We start the week by discovering the news about a security breach that is going to cause a lot of talk. It has just been recognized by the Manager of one of the most important universities in Spain that has suffered a security problem in which the data of students and former students has been exposed.
From the University of Alicante they have sent a message in which they explain how, on April 11, they detected a security breach that could have affected the Alumni system. This means that the personal data of both active students and alumni could have been affected. What else does this incident imply?
Consequences of the attack
The good news is that, as reported by the UA, the team at the head of its Information Security Division detected the incident before the situation got worse. From that moment on, they set to work to minimize the effects of the breach so that the consequences would not be as forceful as they could have been.
However, that does not mean that there are no problems arising from the incident. The data that has been filtered is, as indicated, of an identifying, administrative and contact nature. This implies that, if you have been a student at this university or if you are currently one, your name, your surname, the email address you use with the address @alu.ua.es, your DNI number and other information may have been leaked. as your Alumni service password.
It is specified that, however, it does not mean that, because you are a student or former student, this data has been leaked. It’s possible that you didn’t have this data built into the system, so in that case, you have nothing to worry about. Likewise, it may also arise that the data is outdated, in which case you should not be overwhelmed by the security breach either.
Gap in a secondary environment
This is the most important thing that has happened in the cyber incident that the University of Alicante has suffered. As mentioned, the affected system is not connected to the rest of the UA environment, so the security of the entire university system has not been broken. Furthermore, seeing that there was no obstacle to this, the university has acted quickly by disconnecting the system that suffered the breach.
In the message sent by the University of Alicante they confirm that, in relation to the above, access to UACloud nor to the main UA system has been affected. The data that has been exposed does not provide access to this and therefore does not pose an immediate risk to worry about.
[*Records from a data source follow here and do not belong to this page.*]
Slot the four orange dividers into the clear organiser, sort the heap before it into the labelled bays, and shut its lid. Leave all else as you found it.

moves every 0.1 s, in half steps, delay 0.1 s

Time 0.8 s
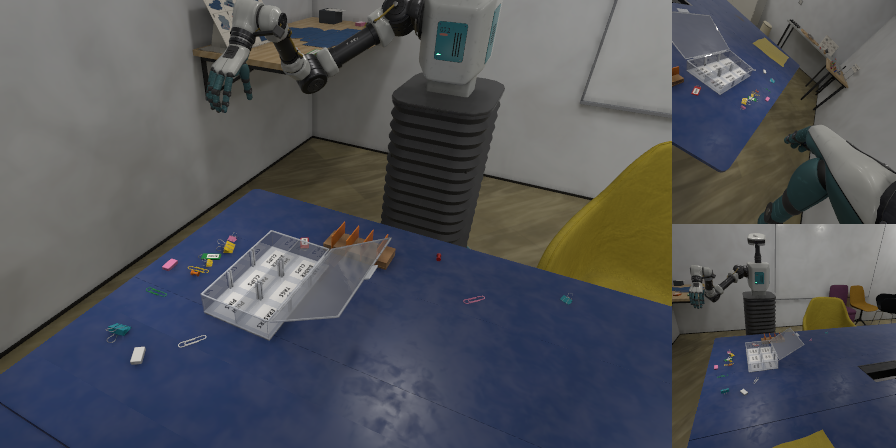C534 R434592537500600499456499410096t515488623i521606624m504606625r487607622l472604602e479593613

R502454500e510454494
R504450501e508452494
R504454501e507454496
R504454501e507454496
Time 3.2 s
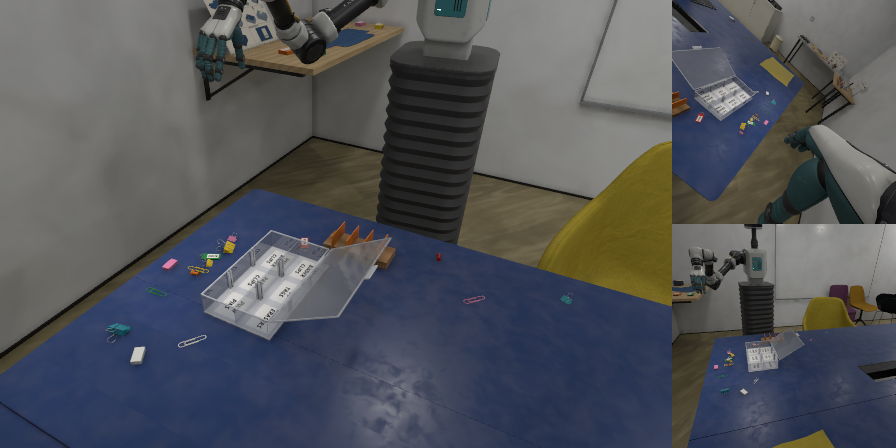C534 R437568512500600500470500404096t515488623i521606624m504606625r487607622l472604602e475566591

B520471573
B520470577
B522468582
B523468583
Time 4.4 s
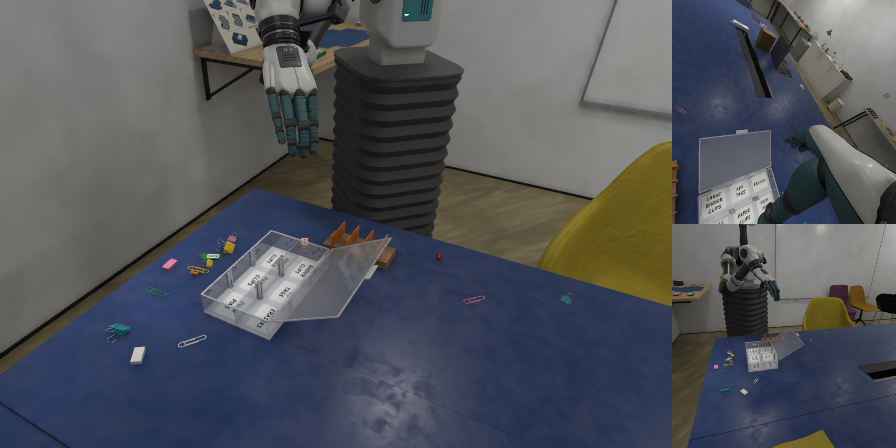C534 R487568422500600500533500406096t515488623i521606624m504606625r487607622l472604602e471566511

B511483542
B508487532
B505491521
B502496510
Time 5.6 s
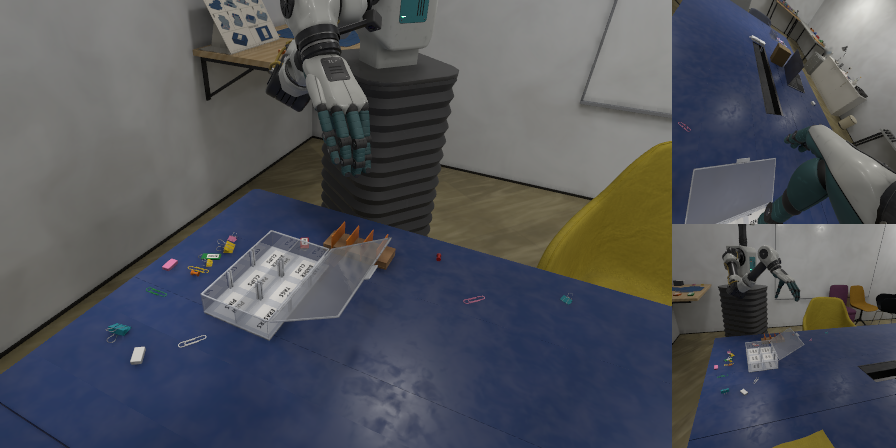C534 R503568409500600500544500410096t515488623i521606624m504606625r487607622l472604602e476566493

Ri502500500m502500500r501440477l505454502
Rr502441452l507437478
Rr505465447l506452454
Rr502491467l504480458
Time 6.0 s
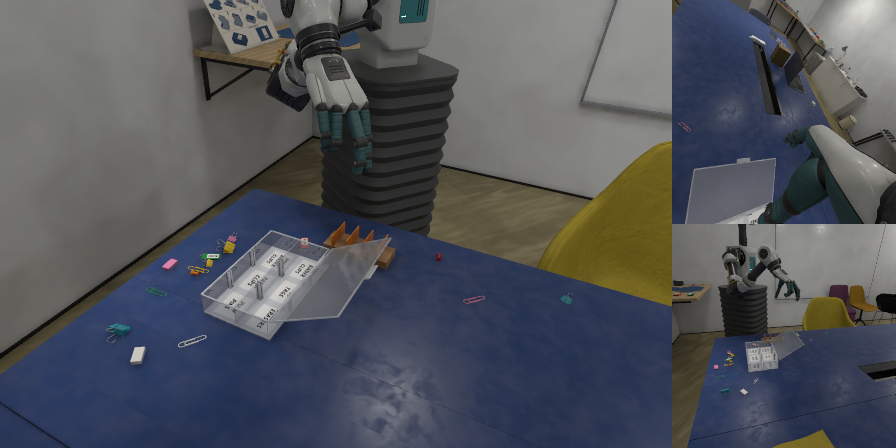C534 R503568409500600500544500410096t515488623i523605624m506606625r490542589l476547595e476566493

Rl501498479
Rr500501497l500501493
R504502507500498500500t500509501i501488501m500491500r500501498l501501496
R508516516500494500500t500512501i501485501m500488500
But as they report, it is true that this information can be used by cybercriminals with the intention of carrying out phishing or spamming attacks.
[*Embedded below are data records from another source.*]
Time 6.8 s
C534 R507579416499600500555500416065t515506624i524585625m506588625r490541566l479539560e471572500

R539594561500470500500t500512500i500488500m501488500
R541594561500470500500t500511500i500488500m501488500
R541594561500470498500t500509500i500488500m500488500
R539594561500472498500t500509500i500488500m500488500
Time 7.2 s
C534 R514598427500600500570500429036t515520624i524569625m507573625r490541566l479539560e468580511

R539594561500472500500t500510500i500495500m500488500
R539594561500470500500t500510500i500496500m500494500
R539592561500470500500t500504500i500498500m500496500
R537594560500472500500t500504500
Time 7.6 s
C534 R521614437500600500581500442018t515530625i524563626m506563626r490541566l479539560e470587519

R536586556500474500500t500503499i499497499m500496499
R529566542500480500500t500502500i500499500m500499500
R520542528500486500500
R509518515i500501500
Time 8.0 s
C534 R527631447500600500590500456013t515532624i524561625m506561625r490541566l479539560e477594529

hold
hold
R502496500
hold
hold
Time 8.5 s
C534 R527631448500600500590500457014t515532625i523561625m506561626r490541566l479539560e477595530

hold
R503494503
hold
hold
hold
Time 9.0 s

For now, the Alumni system will remain offline until an updated version is available. This will allow you to use it again without any fear. However, as recommended by the UA, it is advisable to change the password and also modify it in any other service in which you may be using it. Consider that criminals could cross-reference your first and last name with other online services, try to use that same password and perhaps access other of your accounts. Therefore, it is better to change passwords and be as careful as possible.
In addition to using the double authentication system, you need to be alert to possible suspicious messages you receive. You never know how scammers who could have benefited from access to your data stored on this university’s system may try to trick you.